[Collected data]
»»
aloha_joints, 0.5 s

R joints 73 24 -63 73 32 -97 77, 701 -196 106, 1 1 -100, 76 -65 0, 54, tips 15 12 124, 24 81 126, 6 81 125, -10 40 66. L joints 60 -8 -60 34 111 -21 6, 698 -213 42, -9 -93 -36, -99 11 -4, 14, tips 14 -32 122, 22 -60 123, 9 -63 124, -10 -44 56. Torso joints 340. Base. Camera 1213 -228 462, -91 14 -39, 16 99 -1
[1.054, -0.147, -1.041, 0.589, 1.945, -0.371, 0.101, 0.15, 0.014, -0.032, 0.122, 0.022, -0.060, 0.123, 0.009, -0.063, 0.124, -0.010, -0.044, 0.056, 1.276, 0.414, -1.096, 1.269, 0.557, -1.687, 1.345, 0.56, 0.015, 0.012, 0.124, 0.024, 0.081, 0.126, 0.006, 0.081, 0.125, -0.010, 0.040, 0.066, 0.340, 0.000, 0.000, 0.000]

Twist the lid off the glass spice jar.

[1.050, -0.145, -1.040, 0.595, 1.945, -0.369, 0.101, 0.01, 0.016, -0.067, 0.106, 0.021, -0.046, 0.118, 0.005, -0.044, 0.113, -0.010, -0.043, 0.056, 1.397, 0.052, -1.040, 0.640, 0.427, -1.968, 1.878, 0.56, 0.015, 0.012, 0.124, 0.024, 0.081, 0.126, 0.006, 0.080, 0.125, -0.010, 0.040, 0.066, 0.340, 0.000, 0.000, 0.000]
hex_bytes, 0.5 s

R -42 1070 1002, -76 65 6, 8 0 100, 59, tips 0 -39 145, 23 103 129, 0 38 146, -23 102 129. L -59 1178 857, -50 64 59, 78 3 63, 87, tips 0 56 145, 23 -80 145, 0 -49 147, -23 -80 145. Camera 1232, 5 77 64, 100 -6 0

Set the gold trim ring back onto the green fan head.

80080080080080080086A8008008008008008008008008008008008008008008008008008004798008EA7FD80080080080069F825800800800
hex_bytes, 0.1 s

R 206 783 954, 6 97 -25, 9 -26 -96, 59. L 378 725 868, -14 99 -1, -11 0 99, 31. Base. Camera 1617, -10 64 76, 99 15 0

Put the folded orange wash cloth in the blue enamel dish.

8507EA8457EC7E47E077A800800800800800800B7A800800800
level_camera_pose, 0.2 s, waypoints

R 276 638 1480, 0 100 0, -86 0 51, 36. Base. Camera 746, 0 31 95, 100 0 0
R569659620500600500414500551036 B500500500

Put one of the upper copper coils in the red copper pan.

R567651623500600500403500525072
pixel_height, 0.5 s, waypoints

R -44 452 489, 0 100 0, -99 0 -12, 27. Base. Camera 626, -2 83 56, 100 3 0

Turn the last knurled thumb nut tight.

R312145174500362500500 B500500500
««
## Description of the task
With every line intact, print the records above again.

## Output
aloha_joints, 0.5 s

R joints 73 24 -63 73 32 -97 77, 701 -196 106, 1 1 -100, 76 -65 0, 54, tips 15 12 124, 24 81 126, 6 81 125, -10 40 66. L joints 60 -8 -60 34 111 -21 6, 698 -213 42, -9 -93 -36, -99 11 -4, 14, tips 14 -32 122, 22 -60 123, 9 -63 124, -10 -44 56. Torso joints 340. Base. Camera 1213 -228 462, -91 14 -39, 16 99 -1
[1.054, -0.147, -1.041, 0.589, 1.945, -0.371, 0.101, 0.15, 0.014, -0.032, 0.122, 0.022, -0.060, 0.123, 0.009, -0.063, 0.124, -0.010, -0.044, 0.056, 1.276, 0.414, -1.096, 1.269, 0.557, -1.687, 1.345, 0.56, 0.015, 0.012, 0.124, 0.024, 0.081, 0.126, 0.006, 0.081, 0.125, -0.010, 0.040, 0.066, 0.340, 0.000, 0.000, 0.000]

Twist the lid off the glass spice jar.

[1.050, -0.145, -1.040, 0.595, 1.945, -0.369, 0.101, 0.01, 0.016, -0.067, 0.106, 0.021, -0.046, 0.118, 0.005, -0.044, 0.113, -0.010, -0.043, 0.056, 1.397, 0.052, -1.040, 0.640, 0.427, -1.968, 1.878, 0.56, 0.015, 0.012, 0.124, 0.024, 0.081, 0.126, 0.006, 0.080, 0.125, -0.010, 0.040, 0.066, 0.340, 0.000, 0.000, 0.000]
hex_bytes, 0.5 s

R -42 1070 1002, -76 65 6, 8 0 100, 59, tips 0 -39 145, 23 103 129, 0 38 146, -23 102 129. L -59 1178 857, -50 64 59, 78 3 63, 87, tips 0 56 145, 23 -80 145, 0 -49 147, -23 -80 145. Camera 1232, 5 77 64, 100 -6 0

Set the gold trim ring back onto the green fan head.

80080080080080080086A8008008008008008008008008008008008008008008008008008004798008EA7FD80080080080069F825800800800
hex_bytes, 0.1 s

R 206 783 954, 6 97 -25, 9 -26 -96, 59. L 378 725 868, -14 99 -1, -11 0 99, 31. Base. Camera 1617, -10 64 76, 99 15 0

Put the folded orange wash cloth in the blue enamel dish.

8507EA8457EC7E47E077A800800800800800800B7A800800800
level_camera_pose, 0.2 s, waypoints

R 276 638 1480, 0 100 0, -86 0 51, 36. Base. Camera 746, 0 31 95, 100 0 0
R569659620500600500414500551036 B500500500

Put one of the upper copper coils in the red copper pan.

R567651623500600500403500525072
pixel_height, 0.5 s, waypoints

R -44 452 489, 0 100 0, -99 0 -12, 27. Base. Camera 626, -2 83 56, 100 3 0

Turn the last knurled thumb nut tight.

R312145174500362500500 B500500500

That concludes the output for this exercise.